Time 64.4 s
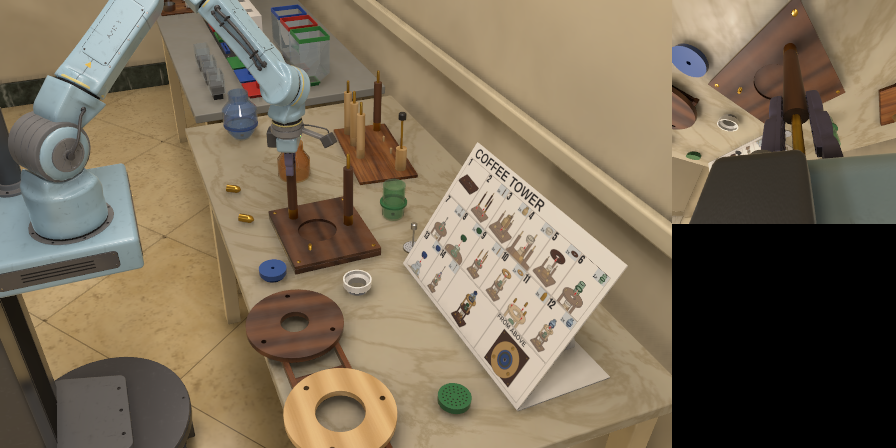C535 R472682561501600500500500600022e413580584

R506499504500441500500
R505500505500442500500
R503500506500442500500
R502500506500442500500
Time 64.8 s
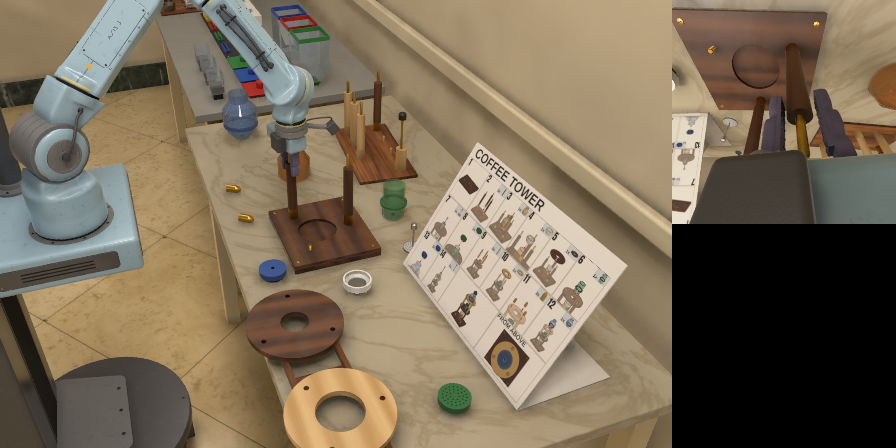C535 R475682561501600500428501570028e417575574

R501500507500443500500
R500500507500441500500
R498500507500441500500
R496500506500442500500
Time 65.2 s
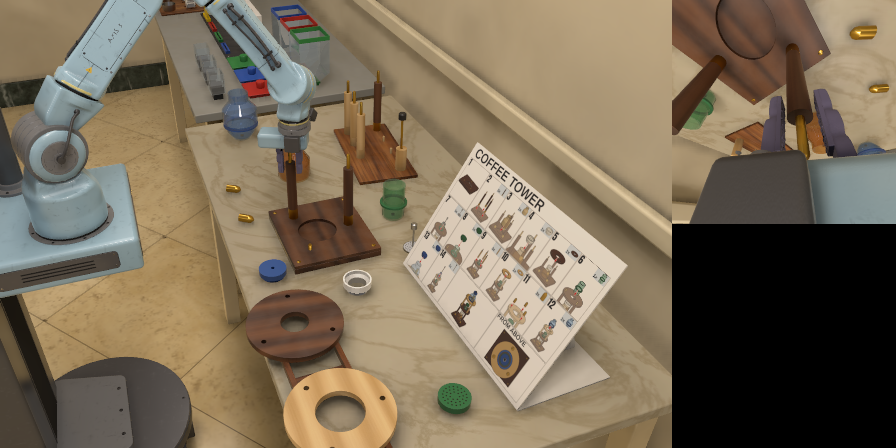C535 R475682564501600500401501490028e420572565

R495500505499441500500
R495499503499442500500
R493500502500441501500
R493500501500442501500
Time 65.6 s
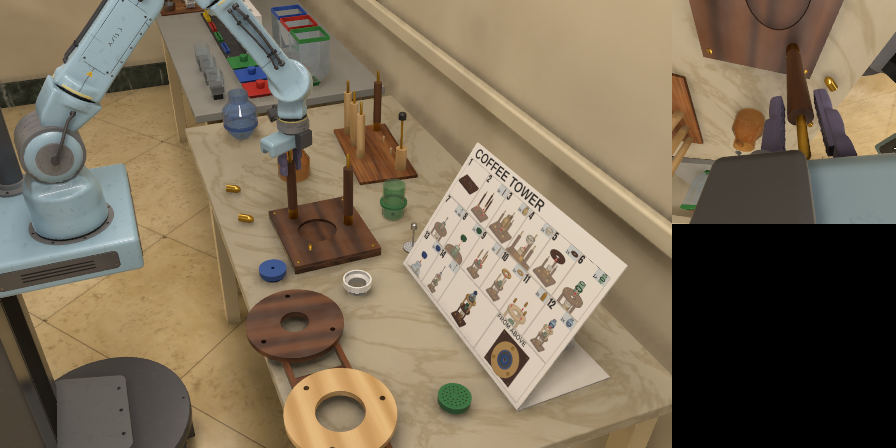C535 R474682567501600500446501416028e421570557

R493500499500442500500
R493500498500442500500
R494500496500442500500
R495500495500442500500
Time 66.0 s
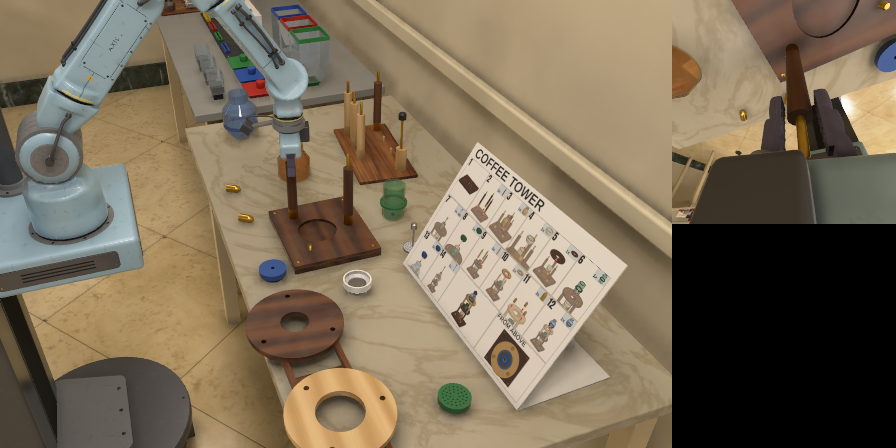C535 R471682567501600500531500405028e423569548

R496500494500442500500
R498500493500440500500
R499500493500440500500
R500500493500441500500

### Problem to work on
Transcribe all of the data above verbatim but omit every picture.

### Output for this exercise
Time 64.4 s
C535 R472682561501600500500500600022e413580584

R506499504500441500500
R505500505500442500500
R503500506500442500500
R502500506500442500500
Time 64.8 s
C535 R475682561501600500428501570028e417575574

R501500507500443500500
R500500507500441500500
R498500507500441500500
R496500506500442500500
Time 65.2 s
C535 R475682564501600500401501490028e420572565

R495500505499441500500
R495499503499442500500
R493500502500441501500
R493500501500442501500
Time 65.6 s
C535 R474682567501600500446501416028e421570557

R493500499500442500500
R493500498500442500500
R494500496500442500500
R495500495500442500500
Time 66.0 s
C535 R471682567501600500531500405028e423569548

R496500494500442500500
R498500493500440500500
R499500493500440500500
R500500493500441500500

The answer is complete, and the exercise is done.